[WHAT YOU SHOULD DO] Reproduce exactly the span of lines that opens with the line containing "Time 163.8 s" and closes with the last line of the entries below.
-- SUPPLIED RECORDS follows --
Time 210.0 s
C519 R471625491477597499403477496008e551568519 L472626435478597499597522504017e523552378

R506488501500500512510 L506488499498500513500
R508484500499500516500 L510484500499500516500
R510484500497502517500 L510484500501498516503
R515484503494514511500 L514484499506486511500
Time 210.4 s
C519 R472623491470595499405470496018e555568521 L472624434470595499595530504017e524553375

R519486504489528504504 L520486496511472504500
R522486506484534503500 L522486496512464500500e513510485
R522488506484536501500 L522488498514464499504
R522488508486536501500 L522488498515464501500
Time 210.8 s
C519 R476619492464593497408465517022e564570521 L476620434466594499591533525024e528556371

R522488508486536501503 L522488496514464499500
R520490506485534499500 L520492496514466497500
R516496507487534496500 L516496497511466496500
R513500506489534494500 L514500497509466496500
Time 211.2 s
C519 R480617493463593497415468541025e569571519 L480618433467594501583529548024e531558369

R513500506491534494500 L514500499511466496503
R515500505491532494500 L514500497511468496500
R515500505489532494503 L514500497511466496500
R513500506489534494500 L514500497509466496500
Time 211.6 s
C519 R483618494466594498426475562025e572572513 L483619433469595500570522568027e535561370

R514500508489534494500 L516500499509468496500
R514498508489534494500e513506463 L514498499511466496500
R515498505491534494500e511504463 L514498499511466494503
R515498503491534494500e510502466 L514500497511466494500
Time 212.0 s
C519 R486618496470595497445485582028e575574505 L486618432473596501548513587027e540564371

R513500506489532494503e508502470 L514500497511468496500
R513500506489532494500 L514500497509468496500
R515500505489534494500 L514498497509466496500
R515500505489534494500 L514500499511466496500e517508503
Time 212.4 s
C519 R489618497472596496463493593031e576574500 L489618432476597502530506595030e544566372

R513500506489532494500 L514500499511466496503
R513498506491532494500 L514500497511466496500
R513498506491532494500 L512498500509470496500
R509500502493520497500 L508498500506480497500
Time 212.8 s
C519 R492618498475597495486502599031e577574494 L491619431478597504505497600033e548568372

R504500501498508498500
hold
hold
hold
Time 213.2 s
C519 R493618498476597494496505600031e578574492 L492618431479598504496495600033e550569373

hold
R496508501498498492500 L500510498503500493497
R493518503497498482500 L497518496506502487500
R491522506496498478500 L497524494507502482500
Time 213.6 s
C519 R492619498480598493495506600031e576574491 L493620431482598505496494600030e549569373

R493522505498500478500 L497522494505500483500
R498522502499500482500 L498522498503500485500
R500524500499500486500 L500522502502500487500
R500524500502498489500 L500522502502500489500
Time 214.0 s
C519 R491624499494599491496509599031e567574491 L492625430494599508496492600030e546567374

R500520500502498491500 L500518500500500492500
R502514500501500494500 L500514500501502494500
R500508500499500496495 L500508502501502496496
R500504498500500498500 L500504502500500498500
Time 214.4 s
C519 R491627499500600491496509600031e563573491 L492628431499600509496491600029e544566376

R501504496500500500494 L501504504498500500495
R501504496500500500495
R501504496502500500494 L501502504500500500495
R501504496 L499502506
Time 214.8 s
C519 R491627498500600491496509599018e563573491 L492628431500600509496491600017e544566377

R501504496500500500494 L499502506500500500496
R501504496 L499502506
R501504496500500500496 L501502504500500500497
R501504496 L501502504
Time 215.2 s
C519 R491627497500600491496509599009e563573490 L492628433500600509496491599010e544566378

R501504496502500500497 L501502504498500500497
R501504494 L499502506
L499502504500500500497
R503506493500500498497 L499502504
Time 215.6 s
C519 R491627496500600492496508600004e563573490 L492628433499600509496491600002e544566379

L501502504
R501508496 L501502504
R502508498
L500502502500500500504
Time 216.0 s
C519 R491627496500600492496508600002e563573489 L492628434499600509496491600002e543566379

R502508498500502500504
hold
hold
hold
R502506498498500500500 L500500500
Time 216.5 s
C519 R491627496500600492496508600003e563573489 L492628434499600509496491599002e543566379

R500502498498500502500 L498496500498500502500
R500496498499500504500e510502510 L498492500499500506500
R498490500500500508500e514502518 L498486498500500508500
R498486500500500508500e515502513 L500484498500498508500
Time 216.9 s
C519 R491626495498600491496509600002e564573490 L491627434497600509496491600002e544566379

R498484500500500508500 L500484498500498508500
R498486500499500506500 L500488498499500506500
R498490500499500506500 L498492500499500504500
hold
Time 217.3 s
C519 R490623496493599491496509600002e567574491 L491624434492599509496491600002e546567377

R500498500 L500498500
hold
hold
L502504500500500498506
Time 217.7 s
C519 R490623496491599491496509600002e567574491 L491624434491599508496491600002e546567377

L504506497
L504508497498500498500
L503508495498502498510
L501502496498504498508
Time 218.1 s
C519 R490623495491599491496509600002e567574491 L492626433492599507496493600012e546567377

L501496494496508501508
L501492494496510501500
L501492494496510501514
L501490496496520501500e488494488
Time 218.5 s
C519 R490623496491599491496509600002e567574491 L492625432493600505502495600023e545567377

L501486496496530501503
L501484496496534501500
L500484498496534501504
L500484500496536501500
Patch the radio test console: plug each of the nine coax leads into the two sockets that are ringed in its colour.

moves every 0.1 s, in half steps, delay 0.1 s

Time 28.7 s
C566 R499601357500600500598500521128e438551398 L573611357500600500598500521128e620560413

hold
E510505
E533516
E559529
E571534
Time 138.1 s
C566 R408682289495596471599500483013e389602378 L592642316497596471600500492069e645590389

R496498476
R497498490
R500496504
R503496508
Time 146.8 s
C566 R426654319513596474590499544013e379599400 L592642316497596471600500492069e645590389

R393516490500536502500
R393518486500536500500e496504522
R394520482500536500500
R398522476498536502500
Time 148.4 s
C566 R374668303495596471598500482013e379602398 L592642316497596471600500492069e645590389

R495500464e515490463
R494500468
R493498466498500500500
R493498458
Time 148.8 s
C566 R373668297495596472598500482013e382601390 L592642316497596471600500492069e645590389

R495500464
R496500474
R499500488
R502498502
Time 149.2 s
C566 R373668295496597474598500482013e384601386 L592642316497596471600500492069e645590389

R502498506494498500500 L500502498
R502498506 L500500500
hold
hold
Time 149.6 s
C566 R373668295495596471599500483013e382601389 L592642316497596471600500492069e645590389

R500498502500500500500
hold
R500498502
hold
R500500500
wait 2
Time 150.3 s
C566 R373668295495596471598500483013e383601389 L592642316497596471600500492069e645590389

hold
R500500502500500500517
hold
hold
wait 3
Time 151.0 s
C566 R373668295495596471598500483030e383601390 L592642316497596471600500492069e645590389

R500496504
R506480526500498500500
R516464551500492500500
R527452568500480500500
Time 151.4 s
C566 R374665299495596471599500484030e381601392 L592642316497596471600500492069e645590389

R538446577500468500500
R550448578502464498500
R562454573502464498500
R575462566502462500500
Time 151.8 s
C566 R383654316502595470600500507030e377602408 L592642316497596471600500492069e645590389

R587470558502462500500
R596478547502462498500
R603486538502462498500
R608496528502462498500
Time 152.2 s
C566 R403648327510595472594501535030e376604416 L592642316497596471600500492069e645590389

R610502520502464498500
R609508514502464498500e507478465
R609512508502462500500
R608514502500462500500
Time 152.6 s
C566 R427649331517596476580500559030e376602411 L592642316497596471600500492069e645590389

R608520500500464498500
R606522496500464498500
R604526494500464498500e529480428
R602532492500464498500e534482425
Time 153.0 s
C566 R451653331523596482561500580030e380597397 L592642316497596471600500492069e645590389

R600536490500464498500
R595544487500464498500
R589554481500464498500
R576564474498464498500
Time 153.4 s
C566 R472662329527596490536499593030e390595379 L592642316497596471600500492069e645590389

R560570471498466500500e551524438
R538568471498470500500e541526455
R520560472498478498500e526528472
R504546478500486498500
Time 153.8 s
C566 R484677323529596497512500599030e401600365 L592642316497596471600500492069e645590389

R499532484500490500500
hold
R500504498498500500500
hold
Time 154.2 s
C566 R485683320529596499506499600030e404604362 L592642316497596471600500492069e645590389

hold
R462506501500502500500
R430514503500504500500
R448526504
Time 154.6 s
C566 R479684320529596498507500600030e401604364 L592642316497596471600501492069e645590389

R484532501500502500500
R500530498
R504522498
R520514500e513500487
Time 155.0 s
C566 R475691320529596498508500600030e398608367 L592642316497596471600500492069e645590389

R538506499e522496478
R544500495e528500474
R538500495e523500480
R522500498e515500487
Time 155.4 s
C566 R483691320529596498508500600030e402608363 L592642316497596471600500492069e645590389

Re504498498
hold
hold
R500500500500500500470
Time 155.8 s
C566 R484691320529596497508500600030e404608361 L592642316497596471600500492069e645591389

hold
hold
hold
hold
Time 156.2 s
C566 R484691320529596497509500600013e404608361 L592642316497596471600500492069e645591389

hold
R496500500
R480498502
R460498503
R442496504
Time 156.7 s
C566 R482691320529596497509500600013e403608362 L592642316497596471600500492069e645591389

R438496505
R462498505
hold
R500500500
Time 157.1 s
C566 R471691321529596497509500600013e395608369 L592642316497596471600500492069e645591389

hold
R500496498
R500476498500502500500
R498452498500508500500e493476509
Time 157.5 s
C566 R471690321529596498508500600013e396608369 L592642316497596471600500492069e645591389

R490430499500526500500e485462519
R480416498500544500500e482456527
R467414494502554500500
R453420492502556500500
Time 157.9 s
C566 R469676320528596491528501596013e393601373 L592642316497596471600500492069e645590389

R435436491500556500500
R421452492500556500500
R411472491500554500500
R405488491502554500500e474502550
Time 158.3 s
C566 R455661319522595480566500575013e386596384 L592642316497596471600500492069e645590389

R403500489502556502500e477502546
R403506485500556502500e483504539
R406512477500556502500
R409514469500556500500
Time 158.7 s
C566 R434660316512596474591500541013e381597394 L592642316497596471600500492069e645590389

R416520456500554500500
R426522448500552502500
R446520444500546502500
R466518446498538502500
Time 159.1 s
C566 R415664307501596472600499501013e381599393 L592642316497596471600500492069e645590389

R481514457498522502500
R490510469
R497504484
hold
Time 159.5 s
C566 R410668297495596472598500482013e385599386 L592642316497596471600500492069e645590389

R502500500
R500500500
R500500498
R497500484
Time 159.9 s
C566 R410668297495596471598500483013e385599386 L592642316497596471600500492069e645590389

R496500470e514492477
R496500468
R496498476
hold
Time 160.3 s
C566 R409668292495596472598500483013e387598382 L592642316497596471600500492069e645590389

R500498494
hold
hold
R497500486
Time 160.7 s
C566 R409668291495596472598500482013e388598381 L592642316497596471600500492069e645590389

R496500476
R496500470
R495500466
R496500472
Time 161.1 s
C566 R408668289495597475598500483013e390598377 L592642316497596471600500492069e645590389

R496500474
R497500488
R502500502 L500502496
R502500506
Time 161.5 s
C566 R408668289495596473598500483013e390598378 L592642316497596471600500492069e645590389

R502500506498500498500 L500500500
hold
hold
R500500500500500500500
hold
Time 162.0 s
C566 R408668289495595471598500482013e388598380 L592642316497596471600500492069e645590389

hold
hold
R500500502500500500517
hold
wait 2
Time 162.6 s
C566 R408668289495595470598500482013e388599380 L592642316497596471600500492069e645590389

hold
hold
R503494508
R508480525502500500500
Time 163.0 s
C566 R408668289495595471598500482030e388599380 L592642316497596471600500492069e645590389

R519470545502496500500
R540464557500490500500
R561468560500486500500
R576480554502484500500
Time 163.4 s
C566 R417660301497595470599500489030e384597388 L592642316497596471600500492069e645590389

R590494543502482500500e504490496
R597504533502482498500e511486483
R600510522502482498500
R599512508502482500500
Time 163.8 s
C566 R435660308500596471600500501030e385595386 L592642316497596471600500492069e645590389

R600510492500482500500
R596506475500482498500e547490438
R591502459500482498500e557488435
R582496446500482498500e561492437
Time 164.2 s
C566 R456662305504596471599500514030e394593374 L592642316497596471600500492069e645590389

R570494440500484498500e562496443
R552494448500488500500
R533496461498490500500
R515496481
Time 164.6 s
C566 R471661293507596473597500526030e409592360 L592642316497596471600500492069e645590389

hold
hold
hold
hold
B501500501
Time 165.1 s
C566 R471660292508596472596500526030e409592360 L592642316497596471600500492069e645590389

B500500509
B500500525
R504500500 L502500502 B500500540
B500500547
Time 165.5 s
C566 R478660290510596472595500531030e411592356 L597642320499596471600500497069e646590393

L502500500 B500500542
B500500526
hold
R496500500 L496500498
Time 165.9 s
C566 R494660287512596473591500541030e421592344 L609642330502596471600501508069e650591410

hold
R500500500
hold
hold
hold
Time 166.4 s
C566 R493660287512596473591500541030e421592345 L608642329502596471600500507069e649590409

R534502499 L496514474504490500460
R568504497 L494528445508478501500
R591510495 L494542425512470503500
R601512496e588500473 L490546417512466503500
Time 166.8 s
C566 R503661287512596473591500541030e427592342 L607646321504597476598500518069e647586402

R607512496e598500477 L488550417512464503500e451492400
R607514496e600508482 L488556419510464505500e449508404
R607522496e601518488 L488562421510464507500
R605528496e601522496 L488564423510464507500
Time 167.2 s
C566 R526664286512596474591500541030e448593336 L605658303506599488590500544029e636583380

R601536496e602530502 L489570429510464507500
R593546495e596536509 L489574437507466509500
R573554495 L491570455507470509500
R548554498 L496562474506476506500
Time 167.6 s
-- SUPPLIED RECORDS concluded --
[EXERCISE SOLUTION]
Time 163.8 s
C566 R435660308500596471600500501030e385595386 L592642316497596471600500492069e645590389

R600510492500482500500
R596506475500482498500e547490438
R591502459500482498500e557488435
R582496446500482498500e561492437
Time 164.2 s
C566 R456662305504596471599500514030e394593374 L592642316497596471600500492069e645590389

R570494440500484498500e562496443
R552494448500488500500
R533496461498490500500
R515496481
Time 164.6 s
C566 R471661293507596473597500526030e409592360 L592642316497596471600500492069e645590389

hold
hold
hold
hold
B501500501
Time 165.1 s
C566 R471660292508596472596500526030e409592360 L592642316497596471600500492069e645590389

B500500509
B500500525
R504500500 L502500502 B500500540
B500500547
Time 165.5 s
C566 R478660290510596472595500531030e411592356 L597642320499596471600500497069e646590393

L502500500 B500500542
B500500526
hold
R496500500 L496500498
Time 165.9 s
C566 R494660287512596473591500541030e421592344 L609642330502596471600501508069e650591410

hold
R500500500
hold
hold
hold
Time 166.4 s
C566 R493660287512596473591500541030e421592345 L608642329502596471600500507069e649590409

R534502499 L496514474504490500460
R568504497 L494528445508478501500
R591510495 L494542425512470503500
R601512496e588500473 L490546417512466503500
Time 166.8 s
C566 R503661287512596473591500541030e427592342 L607646321504597476598500518069e647586402

R607512496e598500477 L488550417512464503500e451492400
R607514496e600508482 L488556419510464505500e449508404
R607522496e601518488 L488562421510464507500
R605528496e601522496 L488564423510464507500
Time 167.2 s
C566 R526664286512596474591500541030e448593336 L605658303506599488590500544029e636583380

R601536496e602530502 L489570429510464507500
R593546495e596536509 L489574437507466509500
R573554495 L491570455507470509500
R548554498 L496562474506476506500
Time 167.6 s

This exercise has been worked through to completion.